The selection of these traits has taken a toll on the heirloom's hardiness: They are often plagued by fungal infections that cause the fruit to crack, split and otherwise rot quickly. Wild plants must continuously evolve to fend off natural pathogens, points out Roger Chetelat of the Tomato Genetics Resource Center at the University of California, Davis. But in their quest for size, shape and flavor, humans have inadvertently eliminated defensive genes. As a result, most possess only a single disease-resistance gene.

Perhaps that's the price to pay for a good, flavorful fruit? Hardly, Chetelat says, because the heirlooms' taste may have less to do with its genes than with the productivity of the plant and the growing environment. Any plant that sets only two fruits, as heirlooms sometimes do, is bound to produce juicier, sweeter and more flavorful fruit than varieties that set 100, as commercial types do. Plus, heirlooms are sold ripened on the vine, a surefire way to get tastier results than allowing them to mature on the shelf.
So all of this fawning over heirloom tomatoes is about a slow, land-intensive and inefficient growing style, where each vine is only allowed to grow two tomatoes. This is essentially a luxury good, like a hand-made pair of shoes, where a skilled craftsman charges much more than a factory-produced version for those who can afford it. Saying everyone should only eat heirloom tomatoes is like saying everyone should eat caviar and turn up their nose at anything less.

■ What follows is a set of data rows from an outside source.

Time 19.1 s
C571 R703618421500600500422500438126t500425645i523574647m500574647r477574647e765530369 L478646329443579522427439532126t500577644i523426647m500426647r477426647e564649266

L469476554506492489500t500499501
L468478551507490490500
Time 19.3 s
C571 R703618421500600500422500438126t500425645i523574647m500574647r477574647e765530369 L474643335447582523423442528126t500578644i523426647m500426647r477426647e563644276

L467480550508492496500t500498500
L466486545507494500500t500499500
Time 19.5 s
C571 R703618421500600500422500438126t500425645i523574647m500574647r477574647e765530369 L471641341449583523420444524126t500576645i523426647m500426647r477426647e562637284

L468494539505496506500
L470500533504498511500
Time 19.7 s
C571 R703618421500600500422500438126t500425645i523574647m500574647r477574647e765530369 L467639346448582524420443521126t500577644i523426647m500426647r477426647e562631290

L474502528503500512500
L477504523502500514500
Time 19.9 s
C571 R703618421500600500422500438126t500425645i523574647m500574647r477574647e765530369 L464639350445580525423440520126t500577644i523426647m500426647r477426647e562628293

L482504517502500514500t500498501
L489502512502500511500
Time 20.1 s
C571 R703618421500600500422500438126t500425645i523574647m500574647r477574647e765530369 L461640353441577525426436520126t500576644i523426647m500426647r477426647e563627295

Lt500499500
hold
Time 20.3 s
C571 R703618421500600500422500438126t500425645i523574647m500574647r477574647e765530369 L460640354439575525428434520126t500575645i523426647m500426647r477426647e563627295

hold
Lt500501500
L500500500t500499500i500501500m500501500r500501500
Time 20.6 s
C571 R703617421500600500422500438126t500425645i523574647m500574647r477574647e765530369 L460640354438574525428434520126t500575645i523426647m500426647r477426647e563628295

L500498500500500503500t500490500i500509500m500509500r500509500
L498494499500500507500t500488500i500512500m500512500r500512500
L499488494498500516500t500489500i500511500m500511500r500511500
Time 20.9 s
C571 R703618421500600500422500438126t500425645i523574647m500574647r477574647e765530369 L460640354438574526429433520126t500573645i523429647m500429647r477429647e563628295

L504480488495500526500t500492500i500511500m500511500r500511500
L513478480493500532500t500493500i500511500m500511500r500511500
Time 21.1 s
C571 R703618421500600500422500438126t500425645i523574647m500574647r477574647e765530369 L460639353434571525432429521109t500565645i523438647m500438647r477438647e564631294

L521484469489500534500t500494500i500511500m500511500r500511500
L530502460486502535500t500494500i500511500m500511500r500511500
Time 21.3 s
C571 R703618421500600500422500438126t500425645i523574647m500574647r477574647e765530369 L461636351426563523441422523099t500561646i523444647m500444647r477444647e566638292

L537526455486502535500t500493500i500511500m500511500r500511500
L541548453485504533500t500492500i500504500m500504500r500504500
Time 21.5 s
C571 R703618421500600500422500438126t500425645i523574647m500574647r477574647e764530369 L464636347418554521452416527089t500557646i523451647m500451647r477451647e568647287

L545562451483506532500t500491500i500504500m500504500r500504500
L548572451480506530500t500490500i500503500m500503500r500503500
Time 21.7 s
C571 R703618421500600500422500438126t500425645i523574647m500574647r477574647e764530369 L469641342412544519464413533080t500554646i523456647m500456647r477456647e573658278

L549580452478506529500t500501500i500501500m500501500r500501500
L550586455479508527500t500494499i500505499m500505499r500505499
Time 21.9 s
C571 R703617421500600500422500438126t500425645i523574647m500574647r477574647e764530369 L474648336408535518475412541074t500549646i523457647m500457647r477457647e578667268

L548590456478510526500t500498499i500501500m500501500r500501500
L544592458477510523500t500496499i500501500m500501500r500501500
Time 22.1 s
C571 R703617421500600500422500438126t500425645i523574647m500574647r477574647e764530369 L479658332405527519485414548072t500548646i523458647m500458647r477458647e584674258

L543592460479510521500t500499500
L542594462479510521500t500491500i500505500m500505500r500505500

I'm reminded of what Jeffrey Steingarten wrote in his chapter Salt Chic in It Must've Been Something I ate. Gourmets claim that expensive sea salt gives a superior taste to iodized salt, but when given a taste test with the salt in a prepared entree, they were unable to tell the difference. Food snobs still make a huge deal out of the ingredient, but it loses its edge when combined with a flurry of other tastes and textures.

Tomatoes will stand out in a salad or when eaten solo, but the premium someone pays for a luxury tomato is wasted when it's cut up and incorporated into a dish with ten other items.

Local foods suffer from seasonal availability

Because the tomato is the unofficial mascot of the locavore movement, I did the math to see what fraction of the year they can actually get fresh, natural tomatoes here in Maine. The answer is a mere one-quarter of the year.

Growing season in Maine is from May to early October, or about five months. The plants take a minimum of 58 days to produce edible fruit, so the edible season is down to just over three months.

This season can be extended using heated greenhouses, but this compromises the philosophy that people should only eat where food can be grown outside as nature intended. It's also damaging to the environment to spend energy heating plants when they can be grown in other parts of the world outside year round.

The solution for committed locavores is to preserve the tomatoes for the rest of the year.

It's rather odd to realize that the relentless example local food activists always turn to in the tomato is such a brief phenomena out of the year. This one-quarter of the year figure assumes locavores will be picking tomatoes out of their gardens each week. In practise, its much less because tomatoes lose most of their flavor a few hours after they are picked, according to a Science Wire article:

Once a fully ripened tomato is picked, its flavor deteriorates quickly. There are more than four hundred compounds, aromatic as well as flavorful, in the fruit. They all act in concert to let you know you are eating a tomato rather than a turnip. After the fruit is picked, these compounds rapidly deteriorate. Just two hours off the vine, a tomato has lost some of the factors that make it taste so good. The flavor also suffers if a ripe tomato is kept for more than a few hours in a refrigerator.
Most farmers' markets are open once a week, so assuming those tomatoes are picked right before they are sold, those localvores only get the benefit of fresh tomatoes once a week during the growing season, or about 14 days out of the year.

So while I admit there are some taste preferences to be found in heirloom tomatoes, the same can be said for a $90 box of chocolates. It's up to the consumer to decide if the taste is worth paying for.